When working with direct training, a simple least mean squares algorithm will tweak the coefficients to minimize the difference between the score calculated by your AI and the perfectly accurate score that was provided by your experiment generator (or brute forced offline).
However, when working with indirect training, the winrate of the program will be the only indicator. To help with evaluating different intermediate board states, one could also use the score of a successor state to evaluate a current state. While it may sound strange that evaluating a successor state will improve the evaluation function itself, it has been proven that such iterative estimating based off of successor states converges towards a function with perfect weights.
Optimization
If you did everything correctly, then you have a working program, worthy of being called Artificial Intelligence!…but you’re still not rank 1 after the 1st submit, are you? This is where optimizing and nesting AIs comes into play.

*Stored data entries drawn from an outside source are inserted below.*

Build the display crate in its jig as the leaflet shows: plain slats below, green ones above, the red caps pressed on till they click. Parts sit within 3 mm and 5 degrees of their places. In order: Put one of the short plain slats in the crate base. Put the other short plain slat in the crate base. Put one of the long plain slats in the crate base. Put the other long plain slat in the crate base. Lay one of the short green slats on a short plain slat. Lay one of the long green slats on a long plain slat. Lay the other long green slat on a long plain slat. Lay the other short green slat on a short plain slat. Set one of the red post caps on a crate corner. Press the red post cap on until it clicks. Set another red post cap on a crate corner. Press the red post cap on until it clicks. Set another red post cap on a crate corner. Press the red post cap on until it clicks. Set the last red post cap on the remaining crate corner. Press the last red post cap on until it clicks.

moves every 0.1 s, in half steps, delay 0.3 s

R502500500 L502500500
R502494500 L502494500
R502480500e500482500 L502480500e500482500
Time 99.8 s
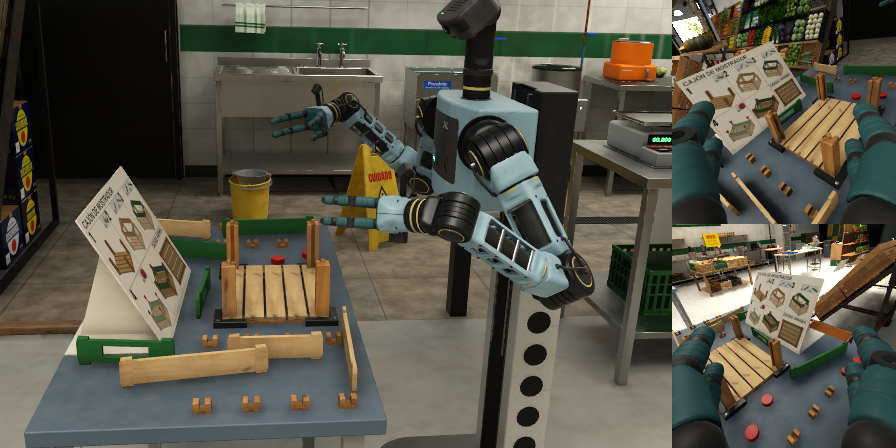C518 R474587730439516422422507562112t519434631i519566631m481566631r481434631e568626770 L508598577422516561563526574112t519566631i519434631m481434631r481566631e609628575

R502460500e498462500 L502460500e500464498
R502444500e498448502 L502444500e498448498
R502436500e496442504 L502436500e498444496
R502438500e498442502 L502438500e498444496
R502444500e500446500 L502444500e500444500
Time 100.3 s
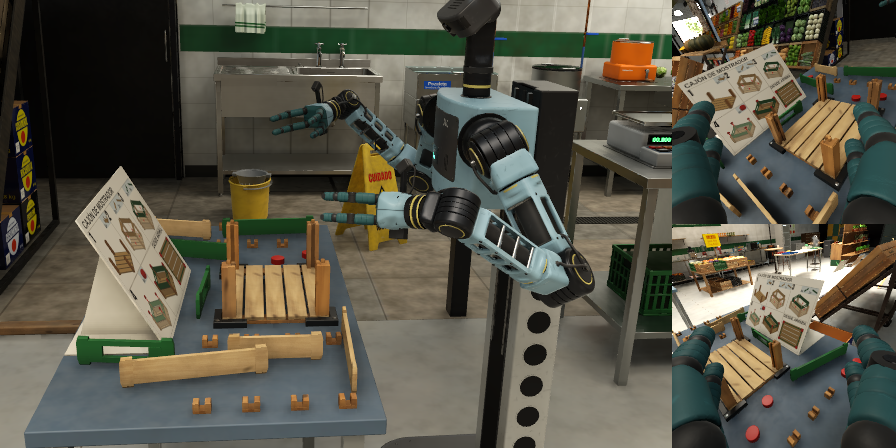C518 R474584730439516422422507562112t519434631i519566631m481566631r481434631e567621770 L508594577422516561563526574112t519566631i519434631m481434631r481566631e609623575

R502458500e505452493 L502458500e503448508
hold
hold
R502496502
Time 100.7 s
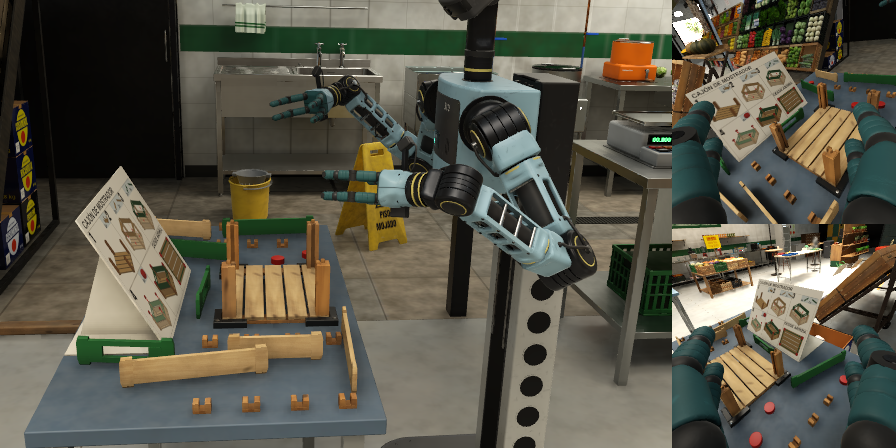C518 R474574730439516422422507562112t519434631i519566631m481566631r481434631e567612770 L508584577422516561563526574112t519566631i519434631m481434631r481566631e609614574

Say you’ve picked your algorithm for your next contest, and upon finishing it you get into the top 100; however, your competitive drive won’t let you sleep with those rookie ranks…so where do you go from there?
You could tweak things yourself:
- Use your domain knowledge to create new features to help your AI manually. In other words – improve your AI core based on your knowledge about the task.
- Modify the data you’re working with to better match the reality.
- Modify the representation function – find out what features should have been considered to avoid getting into unfavorable situations.
Or you could nest your bot with another machine-learning algorithm and let an AI improve your AI:
- Use metaheuristics (like GA) to obtain optimal coefficients for your target function.
- Replace your target function with an artificial neural network and train it instead.
- Tune your hyperparameters with extensive testing to find the combination that works the best.
There are always things to improve and the number of options can be discouraging. Your 6th sense for finding the bottleneck where your bot is hiding comes with experience – just knowing how to improve something in theory is not enough.
Are you already anticipating the next contest? Be sure to register so you don’t miss your chance to prove your skill!
This blog post was inspired and based off of the work from Tom M. Mitchell: “Machine Learning.” It’s a great book for everyone interested in the field – serving as an introduction to various approaches to machine learning, providing exercises for those who are looking for a challenge and providing in-depth explanations about various algorithms like neural networks, Bayesian learning, genetic algorithms reinforcement learning and many more.